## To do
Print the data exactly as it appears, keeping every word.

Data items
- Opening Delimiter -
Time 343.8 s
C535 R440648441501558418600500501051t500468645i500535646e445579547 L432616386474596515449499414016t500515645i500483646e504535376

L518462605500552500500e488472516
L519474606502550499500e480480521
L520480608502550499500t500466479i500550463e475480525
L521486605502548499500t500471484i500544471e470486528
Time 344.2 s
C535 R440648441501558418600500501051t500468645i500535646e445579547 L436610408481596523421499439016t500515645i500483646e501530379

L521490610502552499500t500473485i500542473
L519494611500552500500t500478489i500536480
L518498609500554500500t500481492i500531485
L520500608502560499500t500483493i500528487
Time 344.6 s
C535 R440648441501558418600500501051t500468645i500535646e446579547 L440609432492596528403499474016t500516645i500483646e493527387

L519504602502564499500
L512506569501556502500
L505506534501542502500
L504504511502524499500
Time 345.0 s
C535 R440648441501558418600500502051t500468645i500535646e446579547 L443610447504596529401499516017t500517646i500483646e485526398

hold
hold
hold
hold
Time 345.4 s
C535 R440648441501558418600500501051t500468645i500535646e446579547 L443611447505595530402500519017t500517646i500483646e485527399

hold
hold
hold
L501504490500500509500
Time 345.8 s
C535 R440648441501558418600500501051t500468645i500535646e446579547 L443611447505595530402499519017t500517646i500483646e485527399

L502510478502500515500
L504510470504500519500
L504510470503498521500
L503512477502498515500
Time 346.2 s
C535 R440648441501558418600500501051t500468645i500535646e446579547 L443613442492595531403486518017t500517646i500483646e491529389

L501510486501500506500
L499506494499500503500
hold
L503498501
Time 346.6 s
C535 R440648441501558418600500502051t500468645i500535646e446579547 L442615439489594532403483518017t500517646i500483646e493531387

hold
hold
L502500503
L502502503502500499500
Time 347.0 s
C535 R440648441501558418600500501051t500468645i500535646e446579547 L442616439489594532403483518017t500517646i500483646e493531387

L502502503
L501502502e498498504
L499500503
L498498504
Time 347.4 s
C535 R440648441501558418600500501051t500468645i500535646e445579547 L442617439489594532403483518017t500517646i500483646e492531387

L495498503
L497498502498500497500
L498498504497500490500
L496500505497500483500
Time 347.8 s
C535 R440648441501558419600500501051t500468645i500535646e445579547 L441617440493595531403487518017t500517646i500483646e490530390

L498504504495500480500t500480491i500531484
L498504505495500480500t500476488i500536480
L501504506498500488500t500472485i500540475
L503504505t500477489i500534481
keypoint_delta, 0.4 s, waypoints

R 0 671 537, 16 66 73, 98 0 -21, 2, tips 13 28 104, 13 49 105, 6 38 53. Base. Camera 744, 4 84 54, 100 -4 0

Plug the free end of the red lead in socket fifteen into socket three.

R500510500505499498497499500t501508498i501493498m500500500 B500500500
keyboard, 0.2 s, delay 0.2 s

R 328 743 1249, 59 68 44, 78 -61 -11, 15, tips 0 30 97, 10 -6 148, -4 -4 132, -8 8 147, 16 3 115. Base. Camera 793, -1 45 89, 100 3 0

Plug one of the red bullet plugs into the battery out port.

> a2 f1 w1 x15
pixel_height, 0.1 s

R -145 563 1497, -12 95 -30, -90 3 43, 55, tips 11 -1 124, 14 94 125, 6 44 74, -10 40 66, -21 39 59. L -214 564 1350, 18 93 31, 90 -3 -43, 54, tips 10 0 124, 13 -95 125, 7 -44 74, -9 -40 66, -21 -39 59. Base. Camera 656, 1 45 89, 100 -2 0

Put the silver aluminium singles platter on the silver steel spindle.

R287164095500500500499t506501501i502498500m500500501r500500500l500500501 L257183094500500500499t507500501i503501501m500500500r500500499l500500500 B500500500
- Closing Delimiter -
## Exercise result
Time 343.8 s
C535 R440648441501558418600500501051t500468645i500535646e445579547 L432616386474596515449499414016t500515645i500483646e504535376

L518462605500552500500e488472516
L519474606502550499500e480480521
L520480608502550499500t500466479i500550463e475480525
L521486605502548499500t500471484i500544471e470486528
Time 344.2 s
C535 R440648441501558418600500501051t500468645i500535646e445579547 L436610408481596523421499439016t500515645i500483646e501530379

L521490610502552499500t500473485i500542473
L519494611500552500500t500478489i500536480
L518498609500554500500t500481492i500531485
L520500608502560499500t500483493i500528487
Time 344.6 s
C535 R440648441501558418600500501051t500468645i500535646e446579547 L440609432492596528403499474016t500516645i500483646e493527387

L519504602502564499500
L512506569501556502500
L505506534501542502500
L504504511502524499500
Time 345.0 s
C535 R440648441501558418600500502051t500468645i500535646e446579547 L443610447504596529401499516017t500517646i500483646e485526398

hold
hold
hold
hold
Time 345.4 s
C535 R440648441501558418600500501051t500468645i500535646e446579547 L443611447505595530402500519017t500517646i500483646e485527399

hold
hold
hold
L501504490500500509500
Time 345.8 s
C535 R440648441501558418600500501051t500468645i500535646e446579547 L443611447505595530402499519017t500517646i500483646e485527399

L502510478502500515500
L504510470504500519500
L504510470503498521500
L503512477502498515500
Time 346.2 s
C535 R440648441501558418600500501051t500468645i500535646e446579547 L443613442492595531403486518017t500517646i500483646e491529389

L501510486501500506500
L499506494499500503500
hold
L503498501
Time 346.6 s
C535 R440648441501558418600500502051t500468645i500535646e446579547 L442615439489594532403483518017t500517646i500483646e493531387

hold
hold
L502500503
L502502503502500499500
Time 347.0 s
C535 R440648441501558418600500501051t500468645i500535646e446579547 L442616439489594532403483518017t500517646i500483646e493531387

L502502503
L501502502e498498504
L499500503
L498498504
Time 347.4 s
C535 R440648441501558418600500501051t500468645i500535646e445579547 L442617439489594532403483518017t500517646i500483646e492531387

L495498503
L497498502498500497500
L498498504497500490500
L496500505497500483500
Time 347.8 s
C535 R440648441501558419600500501051t500468645i500535646e445579547 L441617440493595531403487518017t500517646i500483646e490530390

L498504504495500480500t500480491i500531484
L498504505495500480500t500476488i500536480
L501504506498500488500t500472485i500540475
L503504505t500477489i500534481
keypoint_delta, 0.4 s, waypoints

R 0 671 537, 16 66 73, 98 0 -21, 2, tips 13 28 104, 13 49 105, 6 38 53. Base. Camera 744, 4 84 54, 100 -4 0

Plug the free end of the red lead in socket fifteen into socket three.

R500510500505499498497499500t501508498i501493498m500500500 B500500500
keyboard, 0.2 s, delay 0.2 s

R 328 743 1249, 59 68 44, 78 -61 -11, 15, tips 0 30 97, 10 -6 148, -4 -4 132, -8 8 147, 16 3 115. Base. Camera 793, -1 45 89, 100 3 0

Plug one of the red bullet plugs into the battery out port.

> a2 f1 w1 x15
pixel_height, 0.1 s

R -145 563 1497, -12 95 -30, -90 3 43, 55, tips 11 -1 124, 14 94 125, 6 44 74, -10 40 66, -21 39 59. L -214 564 1350, 18 93 31, 90 -3 -43, 54, tips 10 0 124, 13 -95 125, 7 -44 74, -9 -40 66, -21 -39 59. Base. Camera 656, 1 45 89, 100 -2 0

Put the silver aluminium singles platter on the silver steel spindle.

R287164095500500500499t506501501i502498500m500500501r500500500l500500501 L257183094500500500499t507500501i503501501m500500500r500500499l500500500 B500500500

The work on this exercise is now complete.